Why Do We Gather?
Four reasons why church time together still matters
If we thought closing was difficult, reopening is proving to be even harder.
So much of our philosophy of church is at odds with our current reality. Our style of church has been built on being a place that makes people feel welcome and loved. They can even belong before they believe.
We do what we do for the sake of reaching people who don’t know Christ with the message of the gospel. This is coupled with a Pentecostal foundation that still prioritizes time around the altar and the laying on of hands for healing.
It’s hard to make people feel welcome when we have to take their temperature before they walk in the door. Amid the pandemic, there can be no handshakes or hugs, no hanging out in the lobby. There are no warm smiles, since they’re hidden behind masks. We can’t sit with people who are alone, since they have to be six feet from everyone else.
There is no ministry around the altar, and absolutely no laying on of hands. We no longer pass the offering plate as an act of worship or loiter in the sanctuary after services. Even singing is now regarded as questionable.
These jarring realities are forcing us to ask what all this is for. Have these practices become the essence of our faith? If they are not, why should we bother getting together at all?
This is a difficult time — not just churches, but for all industries and individuals. Every routine and relationship has been upended. Every family has been affected. Every nation has changed.
It is the greatest disruption we have faced in our lifetimes, and there’s no sign of it letting up. As the Church, we are blessed with the responsibility of being a place of hope and healing.
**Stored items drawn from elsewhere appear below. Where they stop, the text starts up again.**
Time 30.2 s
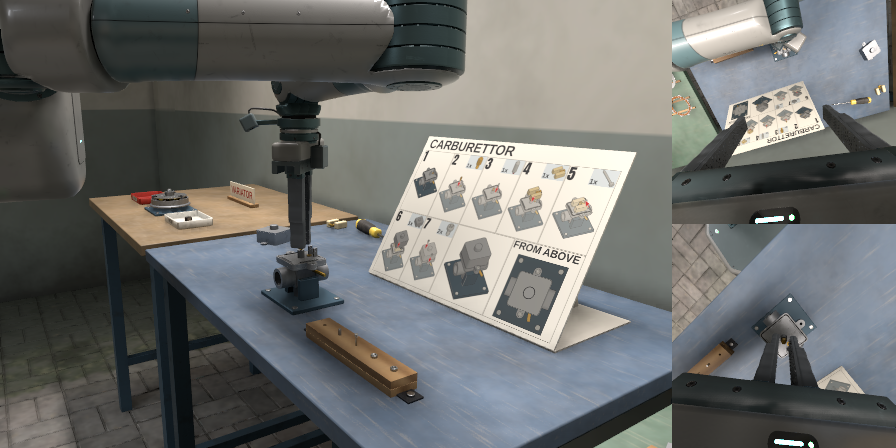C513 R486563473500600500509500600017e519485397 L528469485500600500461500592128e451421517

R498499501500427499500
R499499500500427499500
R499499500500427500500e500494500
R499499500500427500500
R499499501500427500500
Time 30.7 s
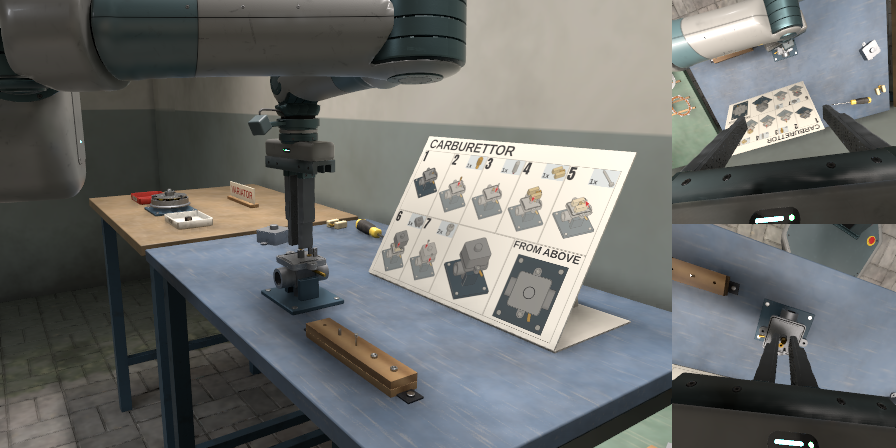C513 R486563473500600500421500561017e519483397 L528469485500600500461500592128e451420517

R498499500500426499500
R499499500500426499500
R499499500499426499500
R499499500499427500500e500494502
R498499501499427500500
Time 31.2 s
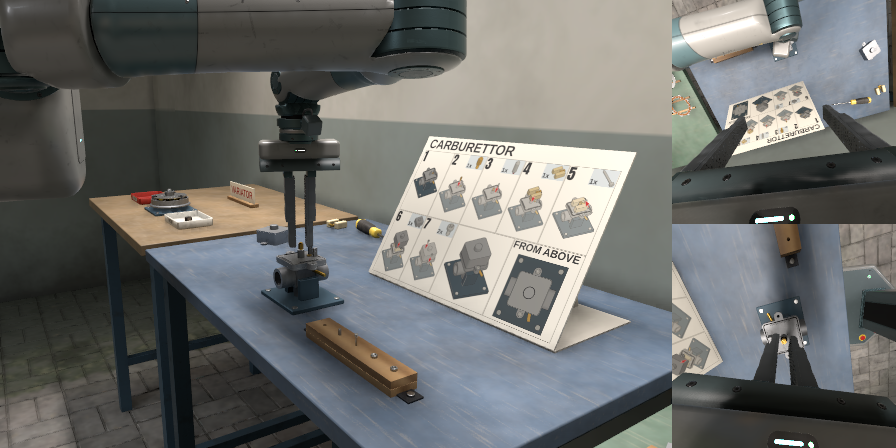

But in this strange environment, where nothing can be as we have known it, why are we going to such great lengths just to gather?
Here are four reasons why, when it’s safe to do so, coming together for church still matters:
1. We come together to practice our faith. Many people remain hesitant to venture out, especially to unfamiliar places. That means this is not a time where we are seeing high numbers of visitors.
Perhaps the Church has become so visitor-driven, we have forgotten about the importance of the gathering of believers. We come together to do the things that strengthen us — to hear the preaching of the Word, to receive Communion together, to say the words of the creeds and songs that remind us of what we believe.Our time together inspires us to live out our faith as a beacon of hope in a discouraged world. This is part of our freedom of religion; this is part of the practice of our faith. We don’t do it because it’s well-produced, or even well-attended. We do it as an act of worship to God.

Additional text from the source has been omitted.